C'est au groupe Sabbath Assembly que revient le mérite d'avoir dépoussiérer les textes et les hymnes du Process Church. C'est d'ailleurs ce qui différencie Sabbath Assembly des autres groupes mentionnées plus haut. Il ne s'agit pas d'enregistrements d'époque fait par les membres de cette église. C'est plutôt un hommage à ce groupe religieux, en revisitant les hymnes de dévotions écrits par les membres. Sabbath Assembly est l'association de divers musiciens de la scène freak-folk américaine, regroupant entres autres David Nuss du No-Neck Blues Band et Jex Toth, originellement de Wooden Wand and the Vanishing Voice. Jex Toth étant la conjointe dudit Wooden Wand (James Jackson Toth). Deux groupes incroyables, mélangeant le folk et l'improvisation collective. Je me souviens d'avoir assisté au premier concert de Wooden Wand à la Casa Del Popolo il y a environ 3 ans, j'étais un fan avoué de son groupe et de son projet solo et une question me tracassait; en raison des nombreuses références à la religion et à la spiritualité, qu'elle était leur allégeance spirituelle? Faisaient-ils parti d'un groupe religieux? La réponse fut sans équivoque: on ne fait parti d'aucun groupe, si on fait cette musique c'est parce qu'on trouvait que ça manquait dans le paysage musical...




C'est donc par considération esthétique qu'un groupe de jeunots américains chantaient Dieu, la mystique et la quête spirituelle. Ça m'a un peu déçu. Je ne suis pas un fervent du "faire comme si" et certains vidéos sur Youtube montrent Sabbath Assembly "faire comme si" ils étaient dans le Process Church... Mais ils ne le sont pas. Même que je doute de leur connaissance de ce que représente s'investir corps et âme dans une démarche spirituelle, car ils auraient su reconnaître qu'on ne peut faire semblant...même si beaucoup le font...






Par contre, ils sont parvenus à créer un excellent disque de rock psychédélique, mystico-religieux, avec une saveur et une teinte résolument "seventies". C'est tout à leur honneur. Mais vu la qualité des musiciens derrière ce projet, on ne pouvait s'attendre à quelque chose de médiocre. Au début je croyais qu'il s'agissait d'un projet plus Black Métal (surtout que le label Ajna est reconnu pour ce genre de musique), ce fut une belle surprise de découvrir leur rock quand même léger, très mélodique, porté par la superbe voix, juste assez solonnelle, de Jex Toth.

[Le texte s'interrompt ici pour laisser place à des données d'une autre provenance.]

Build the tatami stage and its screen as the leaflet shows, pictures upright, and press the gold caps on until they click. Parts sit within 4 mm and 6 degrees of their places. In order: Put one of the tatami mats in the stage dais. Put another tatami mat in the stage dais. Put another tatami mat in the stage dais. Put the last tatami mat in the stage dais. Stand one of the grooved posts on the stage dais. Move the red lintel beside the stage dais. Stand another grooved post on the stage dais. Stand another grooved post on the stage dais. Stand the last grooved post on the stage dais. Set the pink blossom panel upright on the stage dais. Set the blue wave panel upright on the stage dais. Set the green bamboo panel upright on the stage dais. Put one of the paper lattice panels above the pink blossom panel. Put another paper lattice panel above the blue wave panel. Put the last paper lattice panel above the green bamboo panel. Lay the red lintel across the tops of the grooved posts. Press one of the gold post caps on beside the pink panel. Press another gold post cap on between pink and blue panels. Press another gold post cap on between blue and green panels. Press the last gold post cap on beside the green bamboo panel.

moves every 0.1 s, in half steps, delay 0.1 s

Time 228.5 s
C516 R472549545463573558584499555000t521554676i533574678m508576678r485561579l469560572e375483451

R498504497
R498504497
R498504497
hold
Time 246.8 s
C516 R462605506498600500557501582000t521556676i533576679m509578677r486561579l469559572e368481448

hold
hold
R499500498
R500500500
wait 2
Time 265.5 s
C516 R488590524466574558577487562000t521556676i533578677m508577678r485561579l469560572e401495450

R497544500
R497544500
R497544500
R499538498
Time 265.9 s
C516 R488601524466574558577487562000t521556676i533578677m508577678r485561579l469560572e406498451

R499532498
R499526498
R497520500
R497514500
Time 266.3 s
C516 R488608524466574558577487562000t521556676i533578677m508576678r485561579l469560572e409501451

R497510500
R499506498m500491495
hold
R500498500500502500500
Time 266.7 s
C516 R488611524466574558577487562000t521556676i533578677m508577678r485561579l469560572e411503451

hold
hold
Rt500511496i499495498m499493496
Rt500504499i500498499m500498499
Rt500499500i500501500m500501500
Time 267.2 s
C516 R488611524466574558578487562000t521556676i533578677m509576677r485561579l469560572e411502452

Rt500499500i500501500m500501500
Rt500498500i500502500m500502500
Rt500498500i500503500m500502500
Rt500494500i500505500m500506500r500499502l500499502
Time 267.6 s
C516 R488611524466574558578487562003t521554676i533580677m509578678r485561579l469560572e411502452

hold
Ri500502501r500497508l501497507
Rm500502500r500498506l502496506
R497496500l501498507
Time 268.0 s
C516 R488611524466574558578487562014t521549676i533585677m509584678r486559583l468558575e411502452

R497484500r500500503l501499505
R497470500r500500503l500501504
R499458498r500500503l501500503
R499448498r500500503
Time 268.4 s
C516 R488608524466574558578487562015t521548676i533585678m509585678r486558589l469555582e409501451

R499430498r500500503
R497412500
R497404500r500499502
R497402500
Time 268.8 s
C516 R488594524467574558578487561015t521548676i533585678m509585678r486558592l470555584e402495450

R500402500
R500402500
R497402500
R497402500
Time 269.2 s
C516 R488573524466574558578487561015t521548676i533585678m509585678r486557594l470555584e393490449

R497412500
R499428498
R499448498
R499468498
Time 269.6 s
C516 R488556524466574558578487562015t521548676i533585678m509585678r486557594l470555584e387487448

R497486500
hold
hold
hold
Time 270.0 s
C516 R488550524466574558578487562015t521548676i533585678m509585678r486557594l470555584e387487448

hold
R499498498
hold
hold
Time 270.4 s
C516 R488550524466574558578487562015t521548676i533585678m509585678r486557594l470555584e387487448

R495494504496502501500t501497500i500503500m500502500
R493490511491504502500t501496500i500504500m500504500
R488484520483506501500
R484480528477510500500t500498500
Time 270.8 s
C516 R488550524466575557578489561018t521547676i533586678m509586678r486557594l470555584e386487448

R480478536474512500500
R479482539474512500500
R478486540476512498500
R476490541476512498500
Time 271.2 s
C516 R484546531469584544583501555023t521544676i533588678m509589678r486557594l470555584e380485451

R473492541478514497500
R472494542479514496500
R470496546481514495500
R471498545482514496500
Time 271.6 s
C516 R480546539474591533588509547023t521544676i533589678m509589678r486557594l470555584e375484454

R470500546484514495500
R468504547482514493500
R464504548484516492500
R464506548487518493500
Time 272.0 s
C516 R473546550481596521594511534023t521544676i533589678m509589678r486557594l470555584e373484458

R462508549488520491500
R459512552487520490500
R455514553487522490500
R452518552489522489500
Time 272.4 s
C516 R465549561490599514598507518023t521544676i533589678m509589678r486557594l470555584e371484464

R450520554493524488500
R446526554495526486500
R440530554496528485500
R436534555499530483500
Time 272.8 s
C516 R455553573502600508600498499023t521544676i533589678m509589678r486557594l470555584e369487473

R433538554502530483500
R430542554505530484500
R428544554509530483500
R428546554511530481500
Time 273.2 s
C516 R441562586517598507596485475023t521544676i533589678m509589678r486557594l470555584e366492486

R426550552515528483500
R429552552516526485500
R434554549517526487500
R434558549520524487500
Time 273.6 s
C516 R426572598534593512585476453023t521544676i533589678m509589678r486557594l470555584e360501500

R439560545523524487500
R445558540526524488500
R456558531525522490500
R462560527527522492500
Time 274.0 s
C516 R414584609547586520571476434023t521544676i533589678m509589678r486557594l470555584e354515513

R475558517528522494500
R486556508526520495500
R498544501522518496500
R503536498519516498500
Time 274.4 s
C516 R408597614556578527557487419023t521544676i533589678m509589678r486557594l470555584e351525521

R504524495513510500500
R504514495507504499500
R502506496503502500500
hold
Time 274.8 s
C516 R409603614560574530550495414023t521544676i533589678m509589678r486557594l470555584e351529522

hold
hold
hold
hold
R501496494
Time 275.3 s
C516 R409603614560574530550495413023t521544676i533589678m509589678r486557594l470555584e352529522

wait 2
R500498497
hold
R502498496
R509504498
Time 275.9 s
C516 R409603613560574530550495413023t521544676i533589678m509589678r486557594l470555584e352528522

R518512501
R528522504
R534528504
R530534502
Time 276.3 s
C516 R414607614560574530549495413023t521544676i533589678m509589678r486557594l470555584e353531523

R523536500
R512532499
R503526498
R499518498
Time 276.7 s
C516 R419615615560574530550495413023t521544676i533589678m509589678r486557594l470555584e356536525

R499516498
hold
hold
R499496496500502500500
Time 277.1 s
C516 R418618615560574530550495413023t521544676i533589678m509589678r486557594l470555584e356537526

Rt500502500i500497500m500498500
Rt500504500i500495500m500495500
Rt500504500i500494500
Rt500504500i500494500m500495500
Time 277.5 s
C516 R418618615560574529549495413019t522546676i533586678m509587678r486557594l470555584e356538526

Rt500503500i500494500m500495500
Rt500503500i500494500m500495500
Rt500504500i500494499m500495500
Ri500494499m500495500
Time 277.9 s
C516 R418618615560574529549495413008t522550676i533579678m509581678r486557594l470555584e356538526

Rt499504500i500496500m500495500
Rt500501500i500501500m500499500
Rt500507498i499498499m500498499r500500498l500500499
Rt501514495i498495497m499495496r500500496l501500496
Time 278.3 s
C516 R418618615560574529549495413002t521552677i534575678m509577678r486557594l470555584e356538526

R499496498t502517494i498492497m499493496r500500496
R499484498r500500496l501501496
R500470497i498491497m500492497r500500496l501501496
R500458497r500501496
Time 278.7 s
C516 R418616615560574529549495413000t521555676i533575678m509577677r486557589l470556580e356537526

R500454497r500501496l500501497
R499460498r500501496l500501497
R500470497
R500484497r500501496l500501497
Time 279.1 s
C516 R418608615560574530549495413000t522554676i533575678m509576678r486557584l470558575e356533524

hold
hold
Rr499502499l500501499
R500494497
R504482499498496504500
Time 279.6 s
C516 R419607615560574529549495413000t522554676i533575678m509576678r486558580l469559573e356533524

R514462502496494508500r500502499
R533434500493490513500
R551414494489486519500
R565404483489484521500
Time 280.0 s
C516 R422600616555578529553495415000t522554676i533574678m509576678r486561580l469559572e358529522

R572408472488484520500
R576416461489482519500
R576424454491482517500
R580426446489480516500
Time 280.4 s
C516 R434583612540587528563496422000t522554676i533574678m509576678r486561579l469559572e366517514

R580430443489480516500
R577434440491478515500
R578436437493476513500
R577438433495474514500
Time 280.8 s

Ajna ont aussi rééditer en vinyle la trame sonore du film "Lucifer Rising" de Kenneth Anger. La musique du film a été composée par Bobby Beausoleil, un des associé de Charles Manson, condamné à la prison à vie pour le meurtre de Gary Hinman. Il a composé cette trame sonore alors qu'il était incarcéré et on lui a donné le droit de monter un band de prisonniers avec qui l'enregistrer. Impressionnante pièce musicale pour une toute aussi impressionnante oeuvre cinématographique. /En passant, le disque de Charles Manson sorti sur ESP en 1974 a été réédité en cd.